For wait time, partial effects indicated that the effects of non-psychiatric pediatric demand and pediatric psychiatric demand were both significantly higher at the academic site compared to community sites. The total effect of non-psychiatric pediatric demand was only significant at the academic site and not at the community sites. A one percentage point increase in the non-psychiatric pediatric demand increased wait times by 0.04 hours (95% CI: 0.02-0.05) at the academic site, all else held equal. Adult psychiatric demand did not have a significant effect on wait time at either site type. The effect of pediatric psychiatric demand was significant at the academic site, but not at community sites. At the academic site, a one percentage point increase in pediatric psychiatric demand increased wait times by 0.11 hours (95% CI: 0.07-0.15), all else held equal. Of note, the effect of ED occupancy on wait times was significant for both academic and community sites; however, the effect was not significantly different between the academic and community sites.
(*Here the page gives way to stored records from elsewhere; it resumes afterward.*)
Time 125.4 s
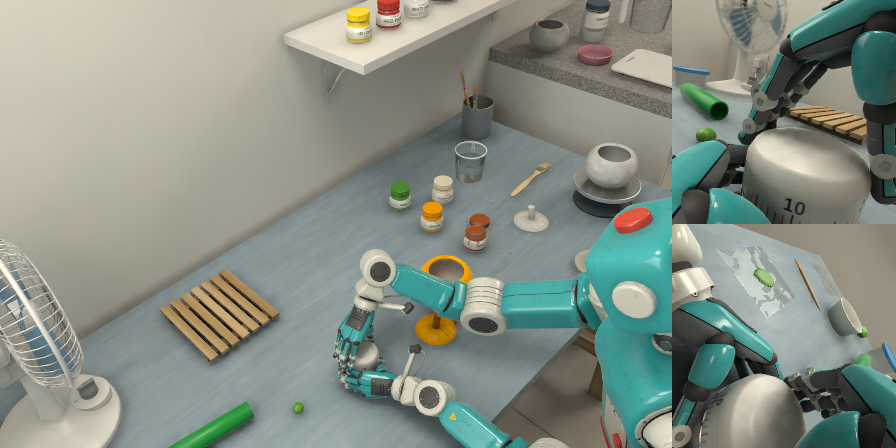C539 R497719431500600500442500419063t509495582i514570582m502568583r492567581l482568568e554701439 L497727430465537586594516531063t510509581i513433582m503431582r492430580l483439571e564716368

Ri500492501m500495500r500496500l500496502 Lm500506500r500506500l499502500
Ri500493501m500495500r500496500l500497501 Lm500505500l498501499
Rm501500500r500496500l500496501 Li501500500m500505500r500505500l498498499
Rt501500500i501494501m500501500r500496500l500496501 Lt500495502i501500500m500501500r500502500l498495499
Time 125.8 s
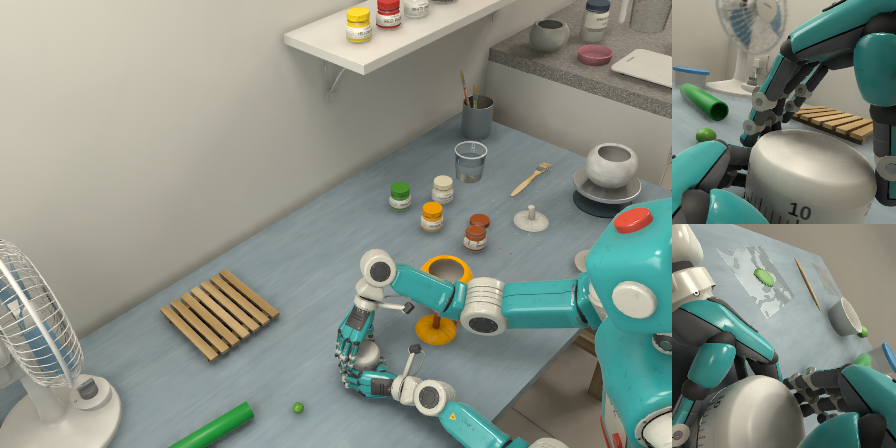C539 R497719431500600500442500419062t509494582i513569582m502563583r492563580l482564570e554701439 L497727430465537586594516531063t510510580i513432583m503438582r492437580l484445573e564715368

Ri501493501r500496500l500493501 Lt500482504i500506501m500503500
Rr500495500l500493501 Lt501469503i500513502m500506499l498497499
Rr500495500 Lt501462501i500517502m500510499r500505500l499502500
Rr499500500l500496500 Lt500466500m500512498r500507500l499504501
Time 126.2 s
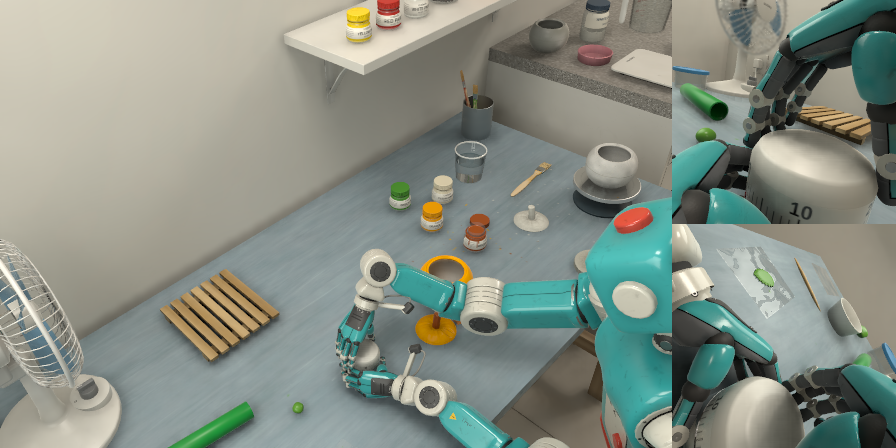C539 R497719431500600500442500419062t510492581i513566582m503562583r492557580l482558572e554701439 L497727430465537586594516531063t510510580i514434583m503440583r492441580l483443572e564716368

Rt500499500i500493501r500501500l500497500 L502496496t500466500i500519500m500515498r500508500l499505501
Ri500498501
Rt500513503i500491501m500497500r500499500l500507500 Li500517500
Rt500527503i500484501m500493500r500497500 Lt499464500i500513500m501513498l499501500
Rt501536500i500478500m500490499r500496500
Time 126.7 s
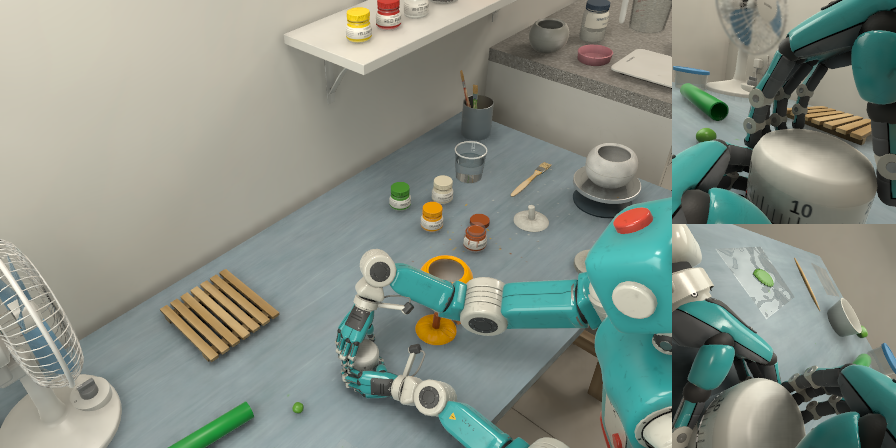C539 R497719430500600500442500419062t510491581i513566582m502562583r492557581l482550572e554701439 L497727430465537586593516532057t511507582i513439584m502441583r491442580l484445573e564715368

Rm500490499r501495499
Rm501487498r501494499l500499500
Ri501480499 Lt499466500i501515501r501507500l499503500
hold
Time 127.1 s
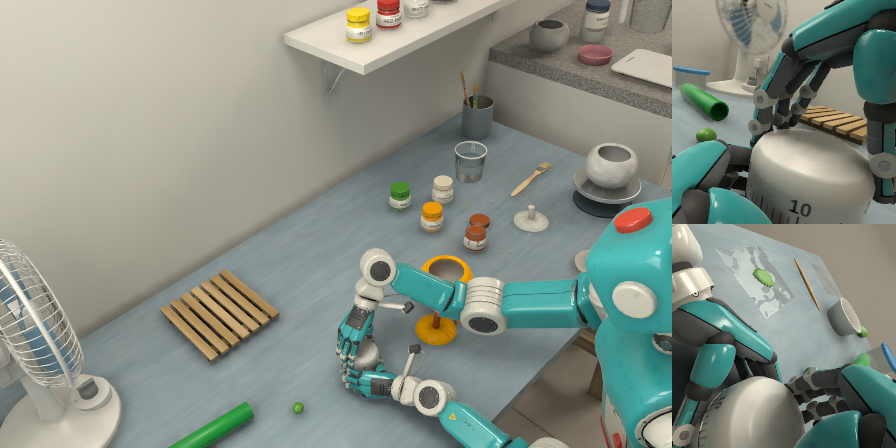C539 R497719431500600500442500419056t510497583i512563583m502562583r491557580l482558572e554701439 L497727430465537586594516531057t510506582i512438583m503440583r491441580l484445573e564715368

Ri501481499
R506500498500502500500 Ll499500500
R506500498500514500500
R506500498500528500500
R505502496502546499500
For boarding time, there were no significant differences in effects between academic and community sites. The relationship between non-psychiatric pediatric demand and boarding time was significant only at community sites with a one percentage point increase in non-psychiatric pediatric demand increasing boarding time by 1.06 hours (95% CI: 0.20-1.92); the effect was not significant at the academic site. The relationship between pediatric psychiatric demand and boarding time was significant only at the academic site, with a one percentage point increase in pediatric psychiatric demand increasing boarding time by 5.50 hours (95% CI: 2.91-8.09); the effect was not significant at community sites.
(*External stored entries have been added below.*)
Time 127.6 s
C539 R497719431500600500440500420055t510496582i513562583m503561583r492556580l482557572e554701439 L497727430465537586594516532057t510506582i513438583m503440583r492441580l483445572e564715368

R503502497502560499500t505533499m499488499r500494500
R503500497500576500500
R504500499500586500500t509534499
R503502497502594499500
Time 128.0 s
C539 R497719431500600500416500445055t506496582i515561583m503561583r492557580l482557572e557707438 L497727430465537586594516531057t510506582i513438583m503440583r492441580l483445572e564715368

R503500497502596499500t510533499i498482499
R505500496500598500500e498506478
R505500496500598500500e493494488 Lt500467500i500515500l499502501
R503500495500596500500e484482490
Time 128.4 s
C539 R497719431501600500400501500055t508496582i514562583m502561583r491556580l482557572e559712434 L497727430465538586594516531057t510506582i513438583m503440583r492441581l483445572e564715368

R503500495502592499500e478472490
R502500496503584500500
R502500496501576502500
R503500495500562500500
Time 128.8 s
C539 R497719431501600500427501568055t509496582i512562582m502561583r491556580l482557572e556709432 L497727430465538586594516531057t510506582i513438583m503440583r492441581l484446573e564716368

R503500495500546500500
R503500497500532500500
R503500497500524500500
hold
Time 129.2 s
Throughput times for pediatric psychiatric patients were also significantly associated with patient-level factors, including insurance, mode of arrival, arrival time, triage acuity, neurodevelopmental comorbidities, and discharge disposition (Table 4). Patients with commercial insurance, Tricare, or Medicare had significantly shorter LOS and boarding times compared to Medicaid patients. Patients arriving via ambulance or EMS had shorter wait times and boarding times compared to patients who walked in; patients who arrived with police had a significantly longer LOS and boarding time. Throughput times, especially wait times, were significantly shorter for patients who avoided evening arrivals. Presence of a neurodevelopmental comorbidity extended LOS and boarding times by over ten hours compared to patients without a comorbid ICD-10-CM code. Patients who needed to be transferred to another facility experienced a 14-hour increase in LOS compared to those who were discharged.
Higher acuity patients experienced longer throughput times; an effect that grew stronger as acuity increased. Patients assigned an acuity level of “emergent” saw a 34-hour increase in LOS and a 52-hour increase in boarding times. The magnitude of these coefficients led us to explore differences between academic and community hospitals with regards to the effect of triage acuity scores on throughput times (Supplementary Table 2). Addition of the triage acuity interaction with academic status did not alter our main findings. Interaction coefficients were significant for all three throughput times, indicating differences between academic and community sites. For LOS, the effect of acuity was larger at the academic site, with “emergent” patients having an additional increase in LOS of 12 hours compared to community sites. In contrast, the effect of triage acuity on boarding time was smaller at the academic site, with “emergent” patients seeing a 24-hour decrease in boarding times compared to patients at community sites.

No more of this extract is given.